Cooper moved through the store, methodically and with solid purpose. He kept his distance from others—merely to keep them from becoming agitated—and kept Jake locked to his hip. He made short work of the bulk foods, which most people were ignoring. Flour. Rice. Pasta. Oats. He grabbed the heaviest bags of each that he could find. He quickly loaded up at the aisle for spices and salt. He grabbed an armload of boxes of matches and dumped them into the cart. Next, he found some candles and a half dozen cans of camping fuel. The batteries were already mostly gone, but he scavenged what he could. He had saved the canned foods aisle for last. He was just about to turn the corner when he heard shouting from the back of the store.

“Damn you! I know you have some canned stew hidden in the back! Go get it right now! Don’t you see this? It’s called a gun,” a loud, but nervous voice yelled. “Now, go get it!”

The bellowing voice rang throughout the store. Scattered screams of panic responded. Around him, many fled to the front of the store. The quickly clearing canned foods aisle beckoned to Cooper, ready for the picking. Instead, he turned his body towards the angry voice, and looked at Jake, “Get on the floor and stay here. If I’m not back in two minutes, go to the truck, lock yourself in, and call Dranko on my phone.” He handed Jake his cell phone. It was not the last time that Cooper would see rank fear in his son’s eyes, but he complied. Jake slowly collapsed to the floor and cradled his head in his arms.

With that, Cooper moved in a half-crouch toward the disturbance. He pulled his pistol from his belt, pulled the steel slide back to ensure a round was chambered, and welcomed the odd comfort of the familiar polymer grip and the solid weight of a loaded pistol in hand.

He heard the quiet protest of the store employee, her voice throttled by fear. Around the end cap filled with Doritos, he could see the pair. The employee was a woman, mid-forties, overweight, and just a smidge over five feet tall. She wore a dark blue uniform and light blue apron. Her brown hair, streaked solidly with gray, was pulled up into a haphazard ponytail. She wore latex gloves and a surgical mask. Must be the new addition to the dress code.

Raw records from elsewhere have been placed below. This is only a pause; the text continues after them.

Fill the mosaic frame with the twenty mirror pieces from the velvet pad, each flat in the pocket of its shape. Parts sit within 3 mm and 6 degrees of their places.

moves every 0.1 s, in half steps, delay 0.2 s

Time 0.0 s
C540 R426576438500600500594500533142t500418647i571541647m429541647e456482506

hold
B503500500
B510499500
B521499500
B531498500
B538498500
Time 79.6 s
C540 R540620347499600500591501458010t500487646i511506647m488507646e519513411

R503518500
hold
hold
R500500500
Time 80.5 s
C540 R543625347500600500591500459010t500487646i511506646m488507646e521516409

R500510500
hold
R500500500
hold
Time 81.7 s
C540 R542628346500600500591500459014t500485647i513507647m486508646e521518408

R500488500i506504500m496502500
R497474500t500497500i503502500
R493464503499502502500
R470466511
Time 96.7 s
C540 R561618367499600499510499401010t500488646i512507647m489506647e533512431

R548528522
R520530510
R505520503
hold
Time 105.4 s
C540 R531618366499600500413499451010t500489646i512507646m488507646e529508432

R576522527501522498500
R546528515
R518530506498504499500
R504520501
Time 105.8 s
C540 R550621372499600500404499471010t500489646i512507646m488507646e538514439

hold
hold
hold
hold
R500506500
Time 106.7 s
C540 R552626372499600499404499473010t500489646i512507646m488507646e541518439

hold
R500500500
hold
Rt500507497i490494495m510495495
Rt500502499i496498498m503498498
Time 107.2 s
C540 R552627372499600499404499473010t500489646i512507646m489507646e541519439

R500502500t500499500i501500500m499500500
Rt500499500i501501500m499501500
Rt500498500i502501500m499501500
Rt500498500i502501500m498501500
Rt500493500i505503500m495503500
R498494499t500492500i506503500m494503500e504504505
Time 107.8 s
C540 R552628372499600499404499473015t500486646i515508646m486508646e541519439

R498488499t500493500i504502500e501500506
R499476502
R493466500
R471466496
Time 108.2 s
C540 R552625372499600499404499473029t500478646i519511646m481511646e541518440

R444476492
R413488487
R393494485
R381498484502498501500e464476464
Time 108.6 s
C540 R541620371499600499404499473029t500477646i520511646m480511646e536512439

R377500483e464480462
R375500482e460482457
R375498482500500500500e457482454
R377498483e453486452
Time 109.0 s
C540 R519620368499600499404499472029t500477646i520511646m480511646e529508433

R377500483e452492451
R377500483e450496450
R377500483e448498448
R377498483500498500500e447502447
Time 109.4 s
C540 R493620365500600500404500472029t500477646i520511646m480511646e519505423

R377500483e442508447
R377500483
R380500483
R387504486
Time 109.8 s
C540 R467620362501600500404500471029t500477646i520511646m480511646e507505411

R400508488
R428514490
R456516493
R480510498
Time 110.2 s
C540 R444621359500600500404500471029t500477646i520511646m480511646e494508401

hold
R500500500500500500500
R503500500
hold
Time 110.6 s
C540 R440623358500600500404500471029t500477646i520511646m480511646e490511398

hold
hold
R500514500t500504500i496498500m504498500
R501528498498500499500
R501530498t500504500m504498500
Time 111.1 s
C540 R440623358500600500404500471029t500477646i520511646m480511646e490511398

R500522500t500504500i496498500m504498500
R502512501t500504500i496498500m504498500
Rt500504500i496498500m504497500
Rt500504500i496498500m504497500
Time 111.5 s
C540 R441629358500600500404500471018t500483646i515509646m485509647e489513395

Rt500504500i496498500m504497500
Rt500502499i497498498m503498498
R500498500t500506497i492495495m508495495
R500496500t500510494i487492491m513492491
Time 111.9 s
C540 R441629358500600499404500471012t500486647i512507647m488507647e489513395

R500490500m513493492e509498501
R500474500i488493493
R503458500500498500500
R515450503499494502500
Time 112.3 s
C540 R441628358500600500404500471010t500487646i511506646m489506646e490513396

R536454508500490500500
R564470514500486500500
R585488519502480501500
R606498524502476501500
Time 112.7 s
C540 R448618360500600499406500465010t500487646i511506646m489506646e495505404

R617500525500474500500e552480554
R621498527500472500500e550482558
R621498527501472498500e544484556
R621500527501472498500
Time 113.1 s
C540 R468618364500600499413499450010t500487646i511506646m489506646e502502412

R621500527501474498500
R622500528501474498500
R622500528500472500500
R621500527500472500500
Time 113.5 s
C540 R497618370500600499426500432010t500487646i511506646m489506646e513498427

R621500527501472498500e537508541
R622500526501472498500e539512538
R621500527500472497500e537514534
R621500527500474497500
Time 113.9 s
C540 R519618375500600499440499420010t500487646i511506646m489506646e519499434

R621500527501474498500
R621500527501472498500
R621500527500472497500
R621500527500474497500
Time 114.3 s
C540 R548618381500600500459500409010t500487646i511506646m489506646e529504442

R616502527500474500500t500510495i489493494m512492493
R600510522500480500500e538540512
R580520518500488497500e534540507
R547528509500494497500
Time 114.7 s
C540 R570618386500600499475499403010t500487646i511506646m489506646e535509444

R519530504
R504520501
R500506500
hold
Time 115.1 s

She cowered with her hands upraised and her head tilted toward the ground.

The man stood opposite her, the pistol a few scant inches from her head. Cooper was afraid he was thinking about pistol whipping her. He stood over six feet, well-built, with thick, strapping arms, and a healthy beer belly. Construction worker, heavy machinery. He wore a red flannel shirt, blue jeans, and tan work boots speckled with mud. The pistol looked to be a .45 semi-auto, 1911-style. Stainless steel and shining brightly from a high sheen polish finish. I hope that means he hasn’t used this thing much and it was just a showpiece until today.

“Don’t lie to me, bitch! I know you have it back there. I heard you guys talking about keeping some there for yourselves. Now, go get it! I’m going to give you just five seconds! One…”

Cooper readied himself to move like a cougar, first shifting his weight backward, preparing to pounce. His finger slid into the trigger guard and found perch on the trigger.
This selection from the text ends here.